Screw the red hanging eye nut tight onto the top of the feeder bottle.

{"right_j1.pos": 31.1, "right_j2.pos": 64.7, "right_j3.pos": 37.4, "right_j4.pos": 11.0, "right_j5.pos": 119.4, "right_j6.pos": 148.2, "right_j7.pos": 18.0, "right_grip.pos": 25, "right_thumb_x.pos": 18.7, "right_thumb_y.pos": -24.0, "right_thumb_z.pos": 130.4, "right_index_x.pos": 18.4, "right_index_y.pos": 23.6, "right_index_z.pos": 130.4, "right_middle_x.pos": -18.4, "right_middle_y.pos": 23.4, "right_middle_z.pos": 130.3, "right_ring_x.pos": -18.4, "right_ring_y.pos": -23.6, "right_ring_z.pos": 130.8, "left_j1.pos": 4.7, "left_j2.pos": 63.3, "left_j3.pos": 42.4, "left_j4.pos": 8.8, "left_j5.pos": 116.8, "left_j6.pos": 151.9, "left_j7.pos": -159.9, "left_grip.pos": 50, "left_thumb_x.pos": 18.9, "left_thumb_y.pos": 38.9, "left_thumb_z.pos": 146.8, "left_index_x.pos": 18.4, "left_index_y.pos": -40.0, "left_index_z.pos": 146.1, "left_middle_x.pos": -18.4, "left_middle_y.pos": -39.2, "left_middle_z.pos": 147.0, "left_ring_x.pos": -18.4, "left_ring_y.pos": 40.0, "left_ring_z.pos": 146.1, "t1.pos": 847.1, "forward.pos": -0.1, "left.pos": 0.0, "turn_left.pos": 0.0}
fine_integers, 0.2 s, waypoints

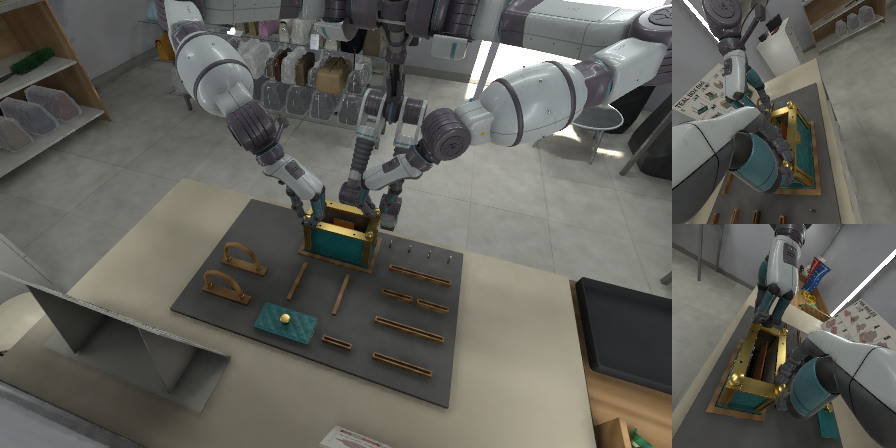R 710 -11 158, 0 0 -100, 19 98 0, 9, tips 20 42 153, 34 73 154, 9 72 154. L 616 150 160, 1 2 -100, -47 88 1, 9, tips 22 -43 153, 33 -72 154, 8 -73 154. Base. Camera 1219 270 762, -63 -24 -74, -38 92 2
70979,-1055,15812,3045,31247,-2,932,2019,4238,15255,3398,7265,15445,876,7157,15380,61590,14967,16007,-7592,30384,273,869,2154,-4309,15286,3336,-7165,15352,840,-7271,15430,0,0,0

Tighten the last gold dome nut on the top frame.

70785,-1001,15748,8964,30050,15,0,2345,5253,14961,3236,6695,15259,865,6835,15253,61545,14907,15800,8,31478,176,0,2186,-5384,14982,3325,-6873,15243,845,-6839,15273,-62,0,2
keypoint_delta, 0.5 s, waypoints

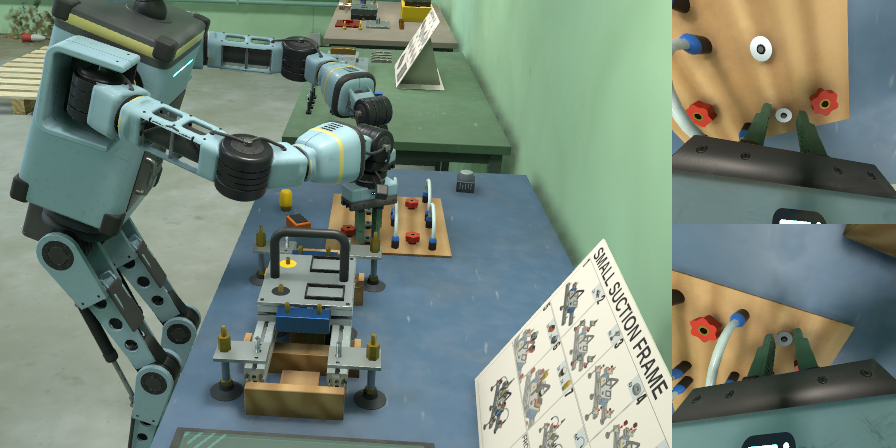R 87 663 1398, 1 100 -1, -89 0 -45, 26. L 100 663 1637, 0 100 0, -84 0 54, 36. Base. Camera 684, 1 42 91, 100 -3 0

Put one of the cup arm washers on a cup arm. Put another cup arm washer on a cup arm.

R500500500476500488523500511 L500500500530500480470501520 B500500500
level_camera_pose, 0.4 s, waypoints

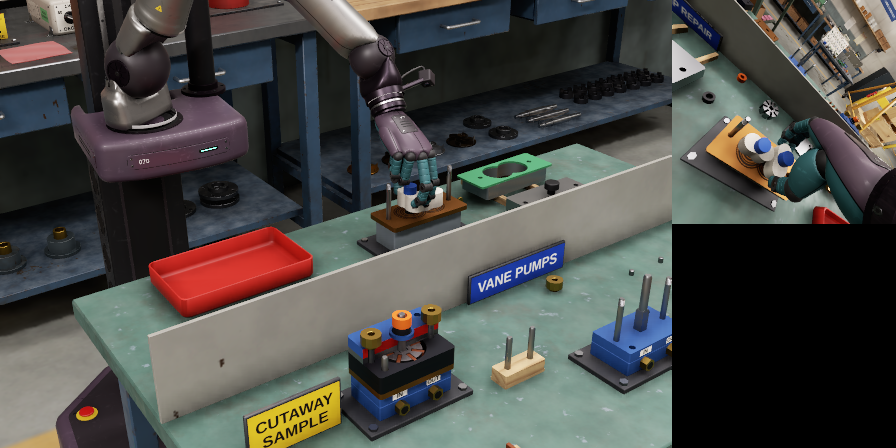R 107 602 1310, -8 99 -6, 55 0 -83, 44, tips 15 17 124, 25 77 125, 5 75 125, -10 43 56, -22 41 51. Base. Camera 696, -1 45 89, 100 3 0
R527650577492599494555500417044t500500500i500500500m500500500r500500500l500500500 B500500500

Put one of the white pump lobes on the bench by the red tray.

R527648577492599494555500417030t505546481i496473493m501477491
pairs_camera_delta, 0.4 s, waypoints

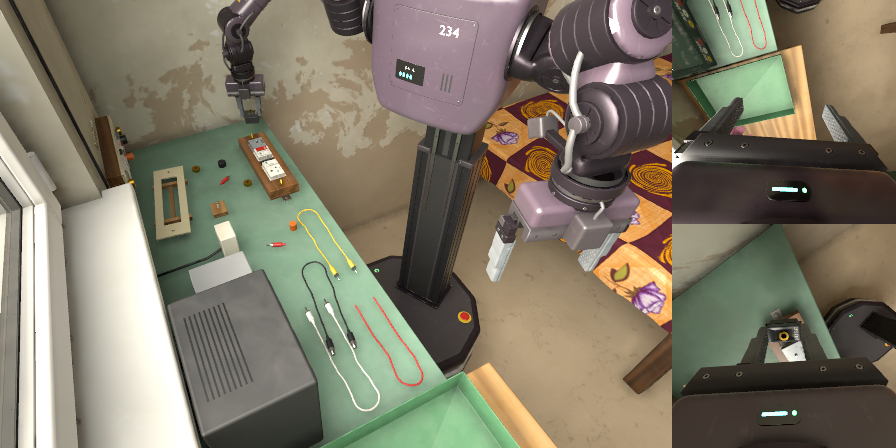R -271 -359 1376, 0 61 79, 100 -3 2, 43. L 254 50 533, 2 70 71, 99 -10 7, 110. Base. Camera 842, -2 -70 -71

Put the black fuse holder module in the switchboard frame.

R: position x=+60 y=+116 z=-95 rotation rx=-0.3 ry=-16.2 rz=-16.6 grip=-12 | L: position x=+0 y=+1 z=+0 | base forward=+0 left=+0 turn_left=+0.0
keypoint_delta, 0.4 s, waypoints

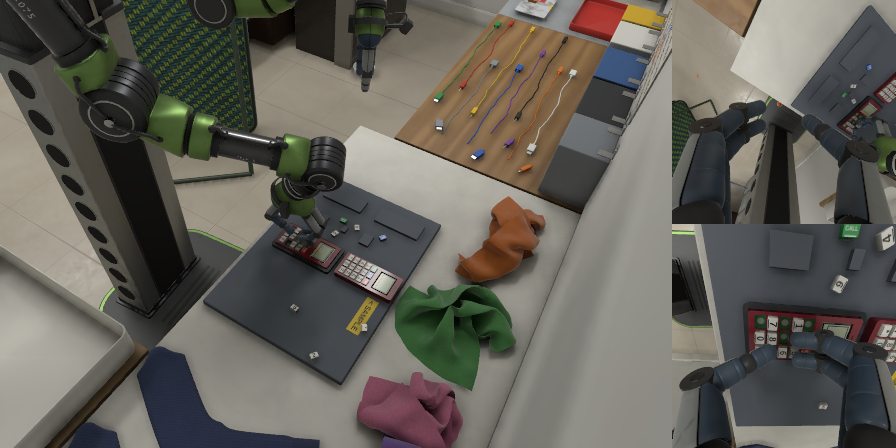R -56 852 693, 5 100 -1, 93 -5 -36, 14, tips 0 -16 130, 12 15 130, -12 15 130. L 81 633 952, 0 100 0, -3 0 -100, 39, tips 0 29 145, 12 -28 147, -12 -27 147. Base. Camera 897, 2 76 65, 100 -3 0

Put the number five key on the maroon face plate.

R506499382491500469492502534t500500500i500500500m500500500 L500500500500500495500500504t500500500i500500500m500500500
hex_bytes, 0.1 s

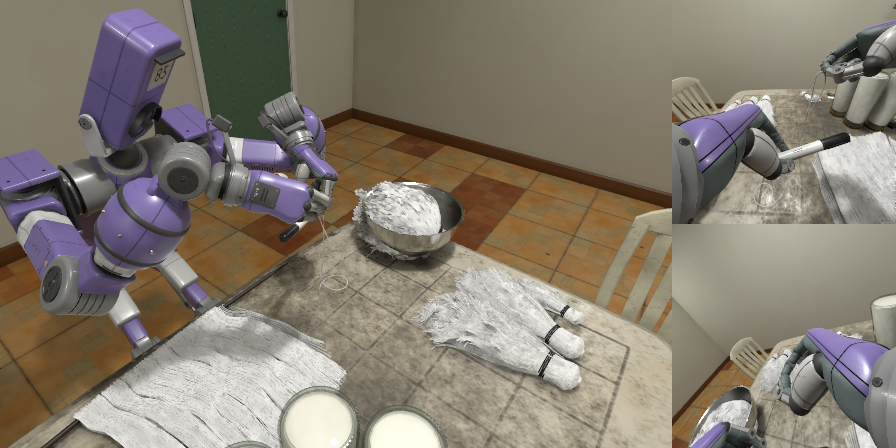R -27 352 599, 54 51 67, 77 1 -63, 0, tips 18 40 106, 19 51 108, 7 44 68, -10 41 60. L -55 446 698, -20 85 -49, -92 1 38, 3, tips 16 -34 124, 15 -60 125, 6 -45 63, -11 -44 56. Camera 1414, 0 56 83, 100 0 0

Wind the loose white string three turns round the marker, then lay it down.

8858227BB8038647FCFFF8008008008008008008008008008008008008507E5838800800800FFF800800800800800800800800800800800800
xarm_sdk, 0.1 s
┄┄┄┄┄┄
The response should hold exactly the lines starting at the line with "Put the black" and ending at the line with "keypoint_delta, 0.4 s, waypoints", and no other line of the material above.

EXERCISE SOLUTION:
Put the black fuse holder module in the switchboard frame.

R: position x=+60 y=+116 z=-95 rotation rx=-0.3 ry=-16.2 rz=-16.6 grip=-12 | L: position x=+0 y=+1 z=+0 | base forward=+0 left=+0 turn_left=+0.0
keypoint_delta, 0.4 s, waypoints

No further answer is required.